Увлекшись любимой темой, она объясняла, жестикулировала, замирала перед невидимой публикой.
— Вот, например: «Что мадам вынула из сумочки?» Ты слушаешь?
Она нахмурилась, подошла к Пьеру, отвела от лица его руки. Он плакал.
Глава 6
Несчастный случай произошел очень кстати. Одна из девушек немного обожгла щипцами для завивки кожу под ухом, и представления прервали. Грете пришлось носить повязку. Это точно была Грета. А впрочем, какая разница? Наконец-то в идеальном сходстве появился изъян.
— Доволен, а? — проворчала Одетта.
— Да нет, — пожал плечами Дутр. — Меня это больше не интересует.
— Тогда бери машину и поезжай на выходные в Бретань. А то от тебя кожа да кости остались.
Она хорошо знала, что сын никуда не поедет. Он бродил вокруг фургонов, мастерил что-то с Владимиром, и все слышал, все замечал, отощавший и угрюмый, как влюбленный зверь. Близняшки растеряли свою веселость. Хильда постоянно сторожила сестру, покидая ее буквально на секунды, чтобы перекусить. Одетта делала вид, что ничего не видит и ничего не понимает. Стоя у плиты, она напевала, заглядывая в лежащую рядом поваренную книгу, и готовила сложнейшие блюда. Или, сидя на полу, раздумывала, глядя в разбросанные вокруг чертежи. Но когда Дутр проходил мимо, она следила за ним так настороженно, что он иногда даже оборачивался.

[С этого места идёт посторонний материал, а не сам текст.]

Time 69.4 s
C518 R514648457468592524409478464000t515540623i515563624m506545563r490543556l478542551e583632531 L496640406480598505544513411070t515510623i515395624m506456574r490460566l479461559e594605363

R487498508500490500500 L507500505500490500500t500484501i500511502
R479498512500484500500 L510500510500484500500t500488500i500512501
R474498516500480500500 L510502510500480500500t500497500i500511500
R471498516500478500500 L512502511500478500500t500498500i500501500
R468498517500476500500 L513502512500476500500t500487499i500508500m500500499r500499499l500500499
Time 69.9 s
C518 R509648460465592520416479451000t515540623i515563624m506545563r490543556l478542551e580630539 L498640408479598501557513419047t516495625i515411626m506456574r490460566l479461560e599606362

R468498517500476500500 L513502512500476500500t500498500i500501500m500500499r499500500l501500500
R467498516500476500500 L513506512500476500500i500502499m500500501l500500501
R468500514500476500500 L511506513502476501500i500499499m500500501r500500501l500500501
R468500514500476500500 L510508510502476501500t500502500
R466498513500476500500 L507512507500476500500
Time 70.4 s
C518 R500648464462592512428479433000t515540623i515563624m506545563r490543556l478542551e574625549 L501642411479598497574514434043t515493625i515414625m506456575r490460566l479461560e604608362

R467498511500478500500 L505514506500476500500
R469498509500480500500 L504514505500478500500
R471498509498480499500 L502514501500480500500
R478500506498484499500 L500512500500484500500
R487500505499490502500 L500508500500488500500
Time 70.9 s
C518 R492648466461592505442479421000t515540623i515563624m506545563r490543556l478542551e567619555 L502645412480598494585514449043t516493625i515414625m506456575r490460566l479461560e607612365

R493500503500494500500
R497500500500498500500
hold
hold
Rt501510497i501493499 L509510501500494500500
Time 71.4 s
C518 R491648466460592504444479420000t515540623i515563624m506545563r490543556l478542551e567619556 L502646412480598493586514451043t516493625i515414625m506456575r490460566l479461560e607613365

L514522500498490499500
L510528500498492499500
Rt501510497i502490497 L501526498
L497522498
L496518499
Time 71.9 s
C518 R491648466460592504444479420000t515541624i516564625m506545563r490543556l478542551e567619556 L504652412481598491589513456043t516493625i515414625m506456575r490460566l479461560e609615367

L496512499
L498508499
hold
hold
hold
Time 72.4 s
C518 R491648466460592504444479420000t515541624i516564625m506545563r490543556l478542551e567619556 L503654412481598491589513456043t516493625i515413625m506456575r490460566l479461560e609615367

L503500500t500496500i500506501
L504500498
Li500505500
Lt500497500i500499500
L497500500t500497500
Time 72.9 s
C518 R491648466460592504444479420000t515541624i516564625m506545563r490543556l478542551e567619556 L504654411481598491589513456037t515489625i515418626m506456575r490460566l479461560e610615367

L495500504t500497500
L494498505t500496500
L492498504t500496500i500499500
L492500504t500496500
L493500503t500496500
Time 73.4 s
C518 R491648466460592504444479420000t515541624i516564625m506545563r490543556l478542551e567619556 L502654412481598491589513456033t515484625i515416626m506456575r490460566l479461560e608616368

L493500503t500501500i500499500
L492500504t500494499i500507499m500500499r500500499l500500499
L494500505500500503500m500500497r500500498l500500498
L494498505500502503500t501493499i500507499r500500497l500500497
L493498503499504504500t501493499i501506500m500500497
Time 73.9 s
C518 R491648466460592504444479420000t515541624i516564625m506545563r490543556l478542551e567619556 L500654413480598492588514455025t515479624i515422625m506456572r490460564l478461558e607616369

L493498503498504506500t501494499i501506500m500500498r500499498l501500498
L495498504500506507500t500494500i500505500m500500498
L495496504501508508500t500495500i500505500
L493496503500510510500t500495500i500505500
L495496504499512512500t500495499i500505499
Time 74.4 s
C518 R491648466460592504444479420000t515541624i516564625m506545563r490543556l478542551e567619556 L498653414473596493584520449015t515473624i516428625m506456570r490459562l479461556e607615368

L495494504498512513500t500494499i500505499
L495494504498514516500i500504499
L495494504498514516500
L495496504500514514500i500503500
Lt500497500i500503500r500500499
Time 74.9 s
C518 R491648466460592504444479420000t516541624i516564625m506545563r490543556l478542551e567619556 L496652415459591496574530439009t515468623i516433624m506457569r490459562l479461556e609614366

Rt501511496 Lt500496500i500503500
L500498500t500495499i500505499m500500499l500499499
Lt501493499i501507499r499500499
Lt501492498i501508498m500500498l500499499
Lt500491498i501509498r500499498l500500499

— Почему ты так смотришь на меня?
— Я что, не имею права на тебя смотреть?
Однако перепалки быстро затихали. Они больше не осмеливались вступать в разговор, словно боялись сказать друг другу нечто непоправимое. Дутр взялся за работу. Со скрипом он самостоятельно зубрил немецкий. Ему надоело слушать, как Одетта ругается с близняшками, а он не понимает, о чем они говорят. Произношение корректировал Владимир, это были странные уроки у верстака — немецкий и французский. В конце концов Дутр обо всем рассказал Владимиру.
— Плохо, — говорил Владимир и стучал себя по лбу. — Ты… солнечный удар… сумасшедший.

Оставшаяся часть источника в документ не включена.